他萎缩在地上,一手捂着脸,战战兢兢地看着他们。
赵祯也不理他,直接一拉马缰绳,纵马就往官邸中闯。
虽然早有其他的守卫看到这一幕想要过来阻止,但赵祯的坐骑,岂是他们能够挡住的?
战马嘶鸣之间,不少守卫都被踢翻在地。
张良黯然一叹,看来今天主公,生气了……
……
官邸之内。
赵祯停马的理由,是因为他已经看到了县丞。
这家伙大概四五十岁的样子,身材消瘦,两眼无神,但是深邃的眼眶却说明其必是个心狠手辣的角色。
“你们是干什么的?”
县丞一手持剑,面色凌然地问道。
赵祯也不理他,直接把腰间的令牌摘下,扔到他的面前。
县丞见此,眉宇一皱,捡起令牌一看,整个人顿时筛糠一样,手中的剑咣当落地,两条腿也好像不好用了似的,直接跪在地上。
咕咚一声响,倒挺吓人。
“下官,下官不知是太尉大人驾临!”
“有失远迎,还请太尉大人,恕罪!”
原本,在县丞身边那些凶戾的差役、守卫们,一个个的还打算当着他的面前,逞一把刚强。
然而现在一听“太尉”两个字,一个个忙不迭地跪倒在地。
甚至有几个胆小的已经尿了裤子。
“大人饶命啊!”
“大人饶命!”
赵祯也不理他,飞身下马之后,从
。县丞手中拿回令牌,直接端坐在他的官位上。
“你倒是会找轻巧事,说吧,你怎么就敢把事情推到我的身上?”
赵祯并没有直接点破什么,反而是说了这么一番话。
看似他是来兴师问罪的,实则也的确让县丞心里松了口气。
……
县丞是个聪明人,赶紧把事情的经过都说了一遍。
这与老蔫讲的并不什么差别。
“大人,这件事下官真的处置不来。
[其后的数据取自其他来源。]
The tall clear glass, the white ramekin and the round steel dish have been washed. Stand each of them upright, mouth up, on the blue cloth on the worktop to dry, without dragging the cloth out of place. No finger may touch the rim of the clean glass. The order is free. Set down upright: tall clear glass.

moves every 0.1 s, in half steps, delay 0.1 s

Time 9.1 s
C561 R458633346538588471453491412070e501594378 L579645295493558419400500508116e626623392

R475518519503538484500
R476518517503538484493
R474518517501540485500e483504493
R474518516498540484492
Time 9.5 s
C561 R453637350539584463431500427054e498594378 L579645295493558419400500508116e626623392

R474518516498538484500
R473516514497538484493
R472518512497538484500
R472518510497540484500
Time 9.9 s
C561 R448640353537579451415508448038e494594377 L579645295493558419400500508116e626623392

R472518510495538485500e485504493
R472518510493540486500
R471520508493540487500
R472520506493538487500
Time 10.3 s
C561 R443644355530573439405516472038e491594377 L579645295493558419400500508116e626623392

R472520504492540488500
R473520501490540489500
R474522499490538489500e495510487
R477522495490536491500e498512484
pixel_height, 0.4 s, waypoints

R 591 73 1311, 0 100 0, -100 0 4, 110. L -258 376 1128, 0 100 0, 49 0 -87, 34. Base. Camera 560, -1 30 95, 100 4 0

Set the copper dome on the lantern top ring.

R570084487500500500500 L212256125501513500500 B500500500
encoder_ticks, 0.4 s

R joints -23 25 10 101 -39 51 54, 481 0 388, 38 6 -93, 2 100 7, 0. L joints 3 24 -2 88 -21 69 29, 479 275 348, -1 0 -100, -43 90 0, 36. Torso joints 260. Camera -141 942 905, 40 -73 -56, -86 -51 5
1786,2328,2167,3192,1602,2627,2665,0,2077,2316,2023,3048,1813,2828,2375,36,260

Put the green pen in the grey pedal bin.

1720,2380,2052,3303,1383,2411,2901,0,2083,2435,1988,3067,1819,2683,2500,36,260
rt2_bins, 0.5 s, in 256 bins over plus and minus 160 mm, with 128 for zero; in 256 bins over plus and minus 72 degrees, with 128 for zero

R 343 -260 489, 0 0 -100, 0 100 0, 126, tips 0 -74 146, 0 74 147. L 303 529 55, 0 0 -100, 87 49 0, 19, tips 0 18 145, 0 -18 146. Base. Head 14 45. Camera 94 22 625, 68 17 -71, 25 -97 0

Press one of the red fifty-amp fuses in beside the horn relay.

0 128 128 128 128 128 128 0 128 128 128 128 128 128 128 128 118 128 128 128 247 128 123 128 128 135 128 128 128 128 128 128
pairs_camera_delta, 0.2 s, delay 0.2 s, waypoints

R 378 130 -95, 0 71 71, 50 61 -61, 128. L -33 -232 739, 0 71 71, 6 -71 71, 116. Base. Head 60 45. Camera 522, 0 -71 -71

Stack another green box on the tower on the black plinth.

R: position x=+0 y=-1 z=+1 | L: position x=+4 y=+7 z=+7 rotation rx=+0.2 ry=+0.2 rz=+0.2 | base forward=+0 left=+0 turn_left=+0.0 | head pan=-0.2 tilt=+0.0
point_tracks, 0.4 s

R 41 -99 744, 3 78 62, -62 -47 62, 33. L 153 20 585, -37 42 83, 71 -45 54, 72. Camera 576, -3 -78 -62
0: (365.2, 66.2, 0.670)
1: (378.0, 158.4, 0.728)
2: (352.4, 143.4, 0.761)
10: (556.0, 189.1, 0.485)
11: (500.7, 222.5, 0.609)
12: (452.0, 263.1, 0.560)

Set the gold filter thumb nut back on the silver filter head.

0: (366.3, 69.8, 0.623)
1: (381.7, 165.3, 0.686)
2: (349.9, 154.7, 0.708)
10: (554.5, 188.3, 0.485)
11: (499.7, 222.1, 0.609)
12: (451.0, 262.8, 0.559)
”
“那不是人!是鬼啊!”
县丞说到这,不免还挤出了几滴眼泪:“人咱们不怕,这鬼可咋办?”
“鬼?”
赵祯凛然一笑,也不理他,这边反而让戎不疑出去帮他找什么鲜苜蓿去了。
县丞不懂他的意思,可是没想到赵祯话说到这,竟然不往下追了,反而和县丞扯起打秋风的事。
这下,县丞倒是轻松了。
可一旁的老蔫却大失所望!
本以为这太尉大人能帮他们讨个说法,可是不想其竟然也是官官相护之徒!
要是照这样下去,那以后老百姓的日子,可还怎么过啊……
老蔫失望,想走。
却不料被张良拦住。
“老人家,这几天就辛苦您,在这好好休息一下。”
“剩下的事,等我们太尉把正事办完再说。”
正事?
狗屁!
老蔫心里这么想,面上他却一个字也不敢多说,只能把所有的苦,都藏在心里。
张良看着老人这幅样子,心里也不好受,但他却不能点破,只能暗暗地希望老人在看到结果的一刻,能够有所惊喜就好。